The wirelessly connected hospital requires battery-powered medical devices designed to operate reliably at all times.
Sol Jacobs, Tadiran Batteries
Faced with rapidly aging populations and limited resources, hospitals worldwide are turning to wireless technology to make healthcare systems more economical, scalable, secure, measurable, accountable and efficient.As nurse-to-patient ratios continue to grow, the “connected hospital” provides access to accurate and timely data that frees caregivers to spend less time on administrative work so they can focus on providing the best quality of care possible to a growing patient population.
Advanced lithium batteries ensure continuous connectivity
To deliver the highest quality of patient care, battery-powered medical devices should be designed to operate reliably at all times. This demands a thoughtful choice of batteries.
Various primary (non-rechargeable) battery chemistries are available, including alkaline, iron disulfate (LiFeS2), lithium manganese dioxide (LiMNO2), lithium thionyl chloride (LiSOCl2) and lithium metal oxide. (See table below.)
Lithium batteries power a wide variety of medical devices, including automatic external defibrillators, surgical power tools, robotic cameras, RFID asset tags, infusion pumps, bone growth stimulators, glucose monitors, blood oxygen meters and cauterizers. Lithium battery chemistry offers the highest specific energy (energy per unit weight) and energy density (energy per unit volume) of any battery type, along with nominal open circuit voltages ranging from 1.7V to 3.9V, which allows products to be miniaturized.
Bobbin-type LiSOCl2 batteries are ideal for wireless medical applications that require low average daily current and permit extended battery life of up to 40 years. Due to the absence of water and the chemical and physical stability of the electrolyte materials, bobbin-type LiSOCl2 cells can also withstand extremely high temperatures.

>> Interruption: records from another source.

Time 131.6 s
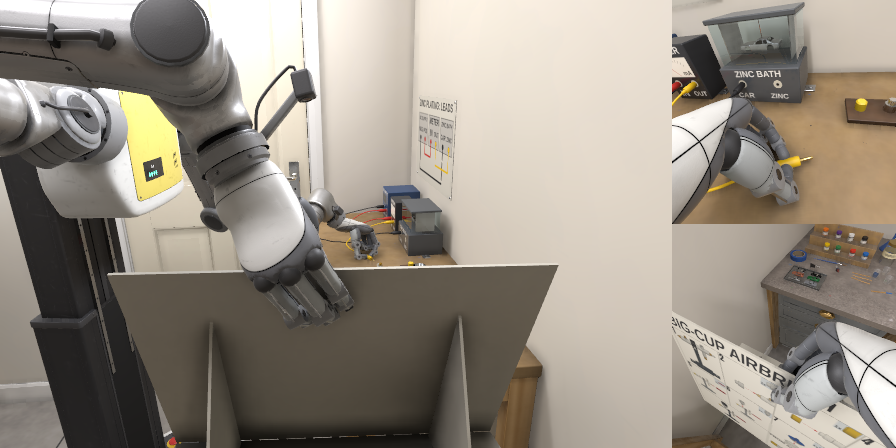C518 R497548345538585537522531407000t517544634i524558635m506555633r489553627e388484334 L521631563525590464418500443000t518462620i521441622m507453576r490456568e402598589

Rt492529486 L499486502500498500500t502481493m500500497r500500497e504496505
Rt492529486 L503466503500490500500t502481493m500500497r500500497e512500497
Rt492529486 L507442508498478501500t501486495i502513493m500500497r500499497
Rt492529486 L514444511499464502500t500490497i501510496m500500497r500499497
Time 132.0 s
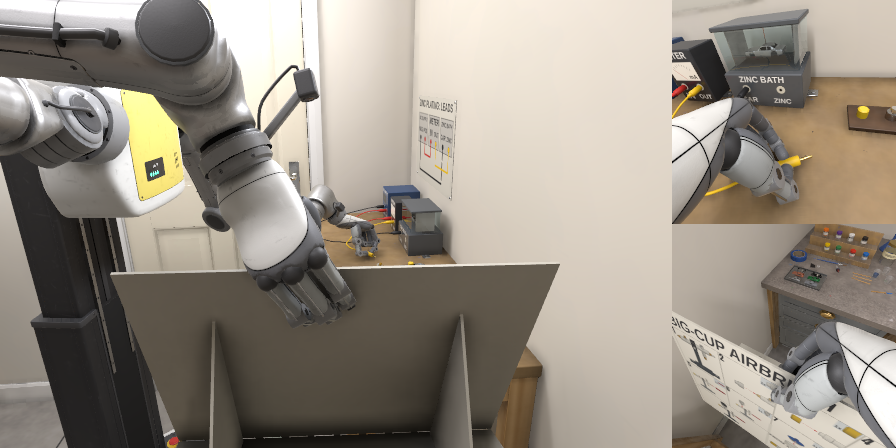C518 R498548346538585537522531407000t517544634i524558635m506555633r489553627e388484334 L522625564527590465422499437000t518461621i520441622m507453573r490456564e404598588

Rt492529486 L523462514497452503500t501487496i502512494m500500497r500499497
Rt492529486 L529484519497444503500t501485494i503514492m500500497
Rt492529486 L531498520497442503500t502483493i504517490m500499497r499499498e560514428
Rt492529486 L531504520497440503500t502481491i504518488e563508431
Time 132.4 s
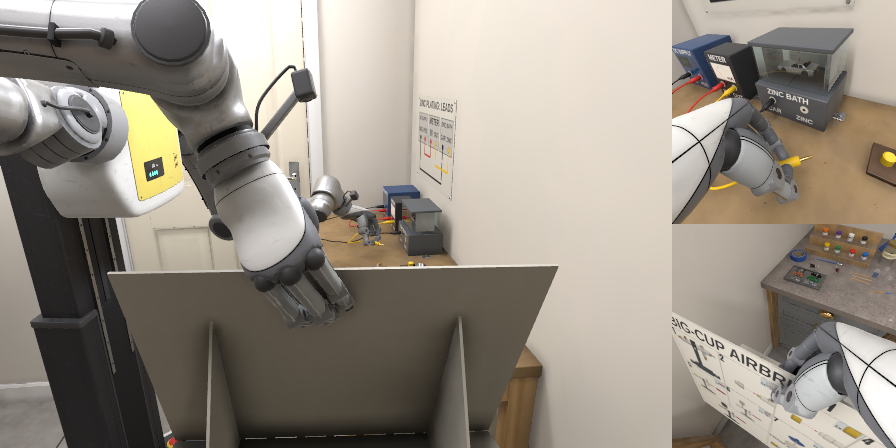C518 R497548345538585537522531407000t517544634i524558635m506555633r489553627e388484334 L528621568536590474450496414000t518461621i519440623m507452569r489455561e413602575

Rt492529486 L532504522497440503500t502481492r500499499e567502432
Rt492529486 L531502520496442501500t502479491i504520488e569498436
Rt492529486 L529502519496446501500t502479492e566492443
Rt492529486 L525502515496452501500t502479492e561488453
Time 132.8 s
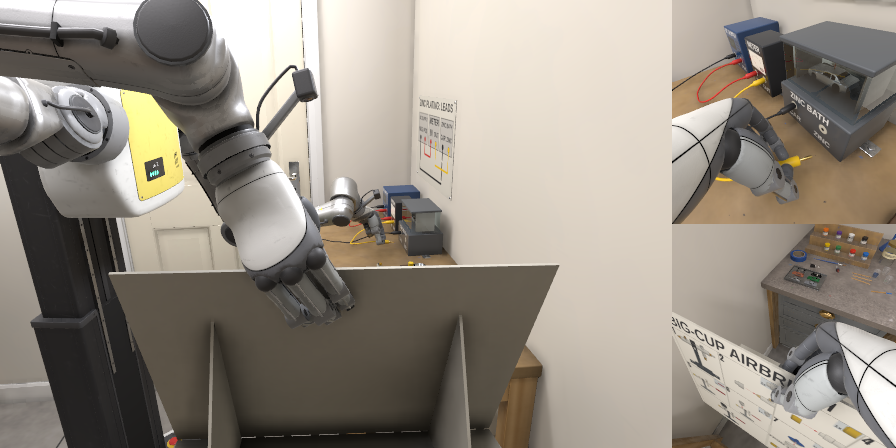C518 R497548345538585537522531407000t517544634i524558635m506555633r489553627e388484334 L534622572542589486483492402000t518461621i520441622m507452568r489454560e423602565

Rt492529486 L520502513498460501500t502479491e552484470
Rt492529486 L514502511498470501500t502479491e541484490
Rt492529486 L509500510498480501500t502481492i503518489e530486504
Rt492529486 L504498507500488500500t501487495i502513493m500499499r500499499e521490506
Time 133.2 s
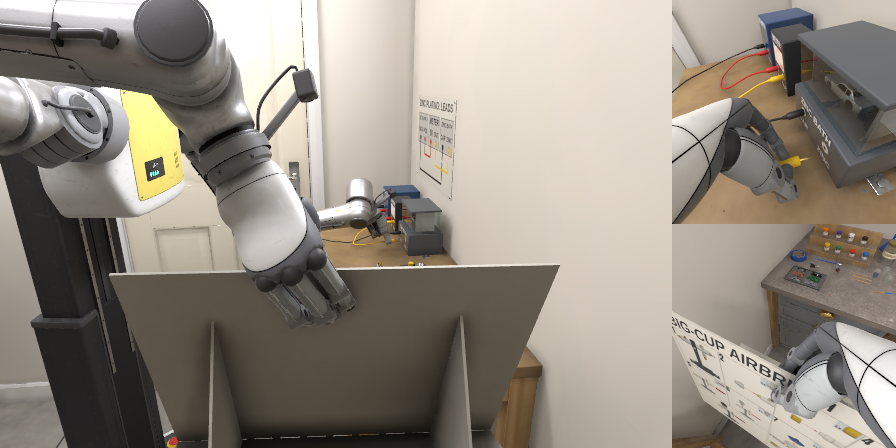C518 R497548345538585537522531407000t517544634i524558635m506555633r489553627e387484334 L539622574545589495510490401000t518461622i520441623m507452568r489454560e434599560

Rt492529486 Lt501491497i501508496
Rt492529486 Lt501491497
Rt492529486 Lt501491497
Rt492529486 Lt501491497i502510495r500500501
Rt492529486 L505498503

Bobbin-type LiSOCl2 batteries are also uniquely suited for the medical cold chain, where transplant organs, tissue samples, and pharmaceuticals must be continuously monitored during transport at -80°C.
The typical hospital setting also offers abundant opportunities for deploying consumer-grade alkaline and rechargeable lithium-ion (Li-ion) batteries, especially for non-essential medical devices that do not pose a life safety threat if the battery fails and needs replacement.
Consumer grade rechargeable Li-ion batteries have limitations such as a limited lifespan of five years and 500 full recharge cycles, a relatively narrow temperature range (-20°C to 60°C), and the inability to deliver the high pulses required for two-way wireless communications. By contrast, industrial-grade Li-ion batteries can operate for up to 20 years and 5,000 full recharge cycles while offering a wider temperature range (–40°C to 90°C) with the ability to handle 15A pulses and 5A continuous current. (See table below.)
Understand the challenging operating environment
Medical devices often require secure WiFi connections throughout the hospital to form robust and secure networks that are free of potential disruptions.
Hospitals are notoriously complex and difficult RF environments, with large, multi-floor campuses and obstructions such as lead-lined walls making for potential connectivity problems. To complicate matters, hospitals face the risk of interference from a wide range of portable handheld wireless devices possessed by hospital staff, patients and guests. To address these challenges, the Enterprise version of WiFi Protected Access 2, or WPA2, is typically utilized to provide user authentication and data encryption that is HIPAA compliant.
Conclusion
Lacking industry-wide standards, medical device manufacturers, wireless module manufacturers, infrastructure providers and IT personnel must work together to achieve the full potential of the “connected hospital.”
Turning concept into reality is a complex challenge that requires careful due diligence and expert technological deployment to ensure robust performance, comprehensive data security and system reliability. Identifying the ideal battery-powered solution is a critical step that enhances long-term product reliability and reduces the total cost of ownership.
Sol Jacobs is VP and general manager for Tadiran Batteries. He has over 25 years of experience in developing solutions for powering remote devices. His educational background includes a BS in engineering and an MBA.
The opinions expressed in this blog post are the author’s only and do not necessarily reflect those of Medical Design and Outsourcing or its employees.